Tinggal lagi bagaimana sistem yang pernah dipraktekkan oleh ‘Umar bin ‘Abdul
‘Aziz tersebut bisa terimplementasi secara komprehensif dan terintegral.
Sebagai
pemimpin yang sangat sederhana, ‘Umar bin ‘Abdul ‘Aziz selalu menjunjung tinggi
kepentingan rakyatnya dibanding kepentingan keluarganya, apalagi dirinya
sendiri. Sehingga, sebagaimana pernah diceritakan bahwa semenjak terpilih
menjadi khalifah, beliau hanya memakai sehelai baju untuk satu hari. Padahal,
sebelum menjadi khalifah, ‘Umar bin ‘Abdul ‘Aziz mengenakan baju paling tidak
dua atau tiga dalam sehari, seperti itu juga yang sering dilakukan orang jamak.
Pernah
juga diceritakan, ketika ‘Umar bin ‘Abdul ‘Aziz baru saja terpilih sebagai
khalifah, ia menyampaikan kepada istrinya, bahwa semua harta yang berharga yang
terdapat di rumahnya akan diserahkan kepada baitul mal, yaitu kas negara. Jika
itu tidak disetujui, sebagai konsekuensinya, ‘Umar bin ‘Abdul ‘Aziz siap
berpisah dari istrinya tercinta itu.
Dengan rasa bangga, dan sebagai seorang istri solehah, tentunya ia tetap
ingin mendampingi suaminya itu sampai akhir hayat.
Dengan
demikian terjawab sudah, bahwa solusi pertama untuk mengatasi kesenjangan
ekonomi dalam kehidupan masyarakat adalah menjunjung tinggi hak masyarakat untuk
mencapai kesejahteraan. Kebijakan seperti ini mesti dilakukan dari pemimpin
suatu bangsa atau negara. Karena merekalah yang paling berwenang untuk mengubah
segala sistem yang melekat dalam kehidupan masyarakat.
Dari
cerita singkat Khalifah ‘Umar bin ‘Abdul ‘Aziz di atas, juga tersirat solusi
kedua dalam mengatasi kesenjangan ekonomi masyarakat, yaitu tentang
kesederhanaan pemimpin. Dengan kesederhanaan yang ditampakkan oleh ‘Umar bin
‘Abdul ‘Aziz, menjadikan Dinasti Abbasiah ketika itu mencapai titik
kemajuannya. Sebaliknya, masyarakat tidak mungkin bisa sejahtera bila pemimpin
mereka bergelimang harta, materialis yang pada akhirnya membusungkan dada
mengusung jiwa hedonis.
Tidak
mungkin kesejahteraan secara akumulatif menyentuh masyarakat sampai ke akar
rumput, jika kekayaan lebih banyak terkonsentrasi di kalangan pimpinan (kaum
elite). Seandainya pemimpin pertama bergelimang harta, sudah tentu diikuti
pemimpin kedua, ketiga, dan seterusnya. Pada akhirnya, konsentrasi kekayaan di
jajaran pimpinan itu akan mereduksi bagian kesejahteraan dalam hal penguasaan
materi (endowment) bagi masyarakat bawah, kemudian yang paling bawah.
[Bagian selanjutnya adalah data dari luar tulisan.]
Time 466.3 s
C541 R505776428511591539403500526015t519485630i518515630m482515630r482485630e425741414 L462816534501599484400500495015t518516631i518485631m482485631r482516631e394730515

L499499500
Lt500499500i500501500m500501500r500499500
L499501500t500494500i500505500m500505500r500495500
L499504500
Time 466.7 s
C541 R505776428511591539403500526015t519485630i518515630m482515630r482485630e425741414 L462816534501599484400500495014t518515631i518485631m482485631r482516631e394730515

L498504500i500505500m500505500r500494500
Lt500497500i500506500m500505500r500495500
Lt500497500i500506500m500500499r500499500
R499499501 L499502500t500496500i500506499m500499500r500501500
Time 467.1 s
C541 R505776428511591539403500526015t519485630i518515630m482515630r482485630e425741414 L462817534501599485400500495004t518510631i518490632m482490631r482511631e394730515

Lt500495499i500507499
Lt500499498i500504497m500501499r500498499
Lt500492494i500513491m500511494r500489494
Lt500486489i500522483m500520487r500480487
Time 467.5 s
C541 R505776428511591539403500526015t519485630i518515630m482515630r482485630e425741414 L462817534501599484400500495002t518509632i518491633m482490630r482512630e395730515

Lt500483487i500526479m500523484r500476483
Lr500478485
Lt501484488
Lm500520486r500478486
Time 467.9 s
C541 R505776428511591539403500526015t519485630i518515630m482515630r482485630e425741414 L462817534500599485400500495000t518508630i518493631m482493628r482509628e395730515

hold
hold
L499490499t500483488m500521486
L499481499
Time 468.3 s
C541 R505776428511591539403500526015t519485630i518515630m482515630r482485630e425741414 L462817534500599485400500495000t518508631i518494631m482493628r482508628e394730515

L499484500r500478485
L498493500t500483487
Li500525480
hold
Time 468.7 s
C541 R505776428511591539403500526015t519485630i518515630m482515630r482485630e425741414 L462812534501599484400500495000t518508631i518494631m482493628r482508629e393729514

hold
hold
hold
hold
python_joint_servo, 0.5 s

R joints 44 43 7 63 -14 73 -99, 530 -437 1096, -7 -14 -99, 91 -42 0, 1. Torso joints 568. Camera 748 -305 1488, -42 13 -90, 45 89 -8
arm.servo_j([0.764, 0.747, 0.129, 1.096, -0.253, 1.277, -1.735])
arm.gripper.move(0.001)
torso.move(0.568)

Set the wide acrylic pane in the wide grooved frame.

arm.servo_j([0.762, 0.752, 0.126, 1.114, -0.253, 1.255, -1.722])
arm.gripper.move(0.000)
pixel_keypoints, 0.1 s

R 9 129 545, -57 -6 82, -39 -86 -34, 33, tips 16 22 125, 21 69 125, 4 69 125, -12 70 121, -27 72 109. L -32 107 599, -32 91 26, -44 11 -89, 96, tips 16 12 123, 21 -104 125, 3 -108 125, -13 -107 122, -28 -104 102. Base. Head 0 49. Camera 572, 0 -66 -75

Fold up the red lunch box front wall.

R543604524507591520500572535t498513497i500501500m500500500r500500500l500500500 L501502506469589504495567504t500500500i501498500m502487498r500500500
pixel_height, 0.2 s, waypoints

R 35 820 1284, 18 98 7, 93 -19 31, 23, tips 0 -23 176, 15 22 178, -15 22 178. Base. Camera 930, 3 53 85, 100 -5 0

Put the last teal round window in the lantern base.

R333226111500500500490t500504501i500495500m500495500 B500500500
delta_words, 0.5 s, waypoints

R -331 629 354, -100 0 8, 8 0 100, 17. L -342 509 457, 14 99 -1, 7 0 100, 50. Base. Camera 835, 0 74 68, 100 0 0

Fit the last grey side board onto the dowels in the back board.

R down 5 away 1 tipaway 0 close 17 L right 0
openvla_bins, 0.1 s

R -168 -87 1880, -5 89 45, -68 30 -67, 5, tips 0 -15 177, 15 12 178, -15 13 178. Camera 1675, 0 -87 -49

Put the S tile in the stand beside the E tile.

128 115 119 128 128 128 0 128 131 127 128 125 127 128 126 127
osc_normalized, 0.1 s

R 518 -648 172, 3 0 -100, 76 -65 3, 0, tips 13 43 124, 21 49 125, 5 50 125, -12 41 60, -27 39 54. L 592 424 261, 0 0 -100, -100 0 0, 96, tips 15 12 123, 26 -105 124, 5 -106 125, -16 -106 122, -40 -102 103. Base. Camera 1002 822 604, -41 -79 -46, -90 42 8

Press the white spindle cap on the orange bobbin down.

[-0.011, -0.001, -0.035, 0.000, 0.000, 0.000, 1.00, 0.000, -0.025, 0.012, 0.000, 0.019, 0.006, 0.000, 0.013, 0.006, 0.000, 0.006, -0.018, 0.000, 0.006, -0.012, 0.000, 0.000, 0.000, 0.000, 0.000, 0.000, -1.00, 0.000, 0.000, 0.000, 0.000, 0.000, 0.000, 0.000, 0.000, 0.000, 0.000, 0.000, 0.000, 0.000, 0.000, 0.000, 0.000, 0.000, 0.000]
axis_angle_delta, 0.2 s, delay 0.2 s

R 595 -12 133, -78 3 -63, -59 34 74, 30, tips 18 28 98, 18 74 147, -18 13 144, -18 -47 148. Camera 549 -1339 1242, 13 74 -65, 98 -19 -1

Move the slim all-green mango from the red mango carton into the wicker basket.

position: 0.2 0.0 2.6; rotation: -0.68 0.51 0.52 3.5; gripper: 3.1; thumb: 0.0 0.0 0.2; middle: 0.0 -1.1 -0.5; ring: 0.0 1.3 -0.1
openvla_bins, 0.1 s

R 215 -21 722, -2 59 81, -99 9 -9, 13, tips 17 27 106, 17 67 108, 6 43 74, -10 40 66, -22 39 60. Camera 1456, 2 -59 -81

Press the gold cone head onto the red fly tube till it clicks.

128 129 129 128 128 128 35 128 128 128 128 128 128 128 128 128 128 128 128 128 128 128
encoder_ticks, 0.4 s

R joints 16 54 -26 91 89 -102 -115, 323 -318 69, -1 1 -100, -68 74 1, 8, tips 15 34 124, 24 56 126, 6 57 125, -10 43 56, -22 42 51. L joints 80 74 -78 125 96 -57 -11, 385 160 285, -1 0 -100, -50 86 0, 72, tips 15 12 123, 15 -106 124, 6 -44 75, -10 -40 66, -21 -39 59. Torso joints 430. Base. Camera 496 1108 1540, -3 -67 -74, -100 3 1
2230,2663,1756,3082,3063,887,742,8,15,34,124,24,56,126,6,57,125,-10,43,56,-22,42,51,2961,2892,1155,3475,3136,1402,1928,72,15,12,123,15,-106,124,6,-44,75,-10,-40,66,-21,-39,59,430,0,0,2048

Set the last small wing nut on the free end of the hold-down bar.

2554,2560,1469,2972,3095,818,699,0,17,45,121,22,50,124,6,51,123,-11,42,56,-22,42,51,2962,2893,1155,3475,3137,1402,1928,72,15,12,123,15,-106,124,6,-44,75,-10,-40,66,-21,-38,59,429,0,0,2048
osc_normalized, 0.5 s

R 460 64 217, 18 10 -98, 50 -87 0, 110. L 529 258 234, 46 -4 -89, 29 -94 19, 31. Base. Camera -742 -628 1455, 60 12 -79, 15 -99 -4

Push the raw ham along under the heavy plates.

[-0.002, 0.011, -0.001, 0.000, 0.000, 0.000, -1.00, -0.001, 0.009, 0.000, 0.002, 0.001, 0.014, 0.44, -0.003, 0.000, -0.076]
Skenario ini paling tepat disebut dengan Istilah prototype paradigma
kapitalis yang sudah lama menggurita di dunia.
Dalam
hal itu, mungkin kisah kehidupan Ahmadinejad, Presiden Iran yang terkenal
dengan kesederhanaannya[4]
bisa dipedomani oleh pemimpin-pemimpin lain. Masalahnya, bagaimana jajarannya
mau tampil lebih smart, misalnya, jika presidennya saja tampil dan hidup
sederhana. Namun, jika sebaliknya yang ditemui dalam kehidupan bawahannya,
seperti berpenampilan smart serta hidup mewah dan bergelimang harta,
maka perlu dipertanyakan rasa malu yang sejak lahir dianugerahi padanya.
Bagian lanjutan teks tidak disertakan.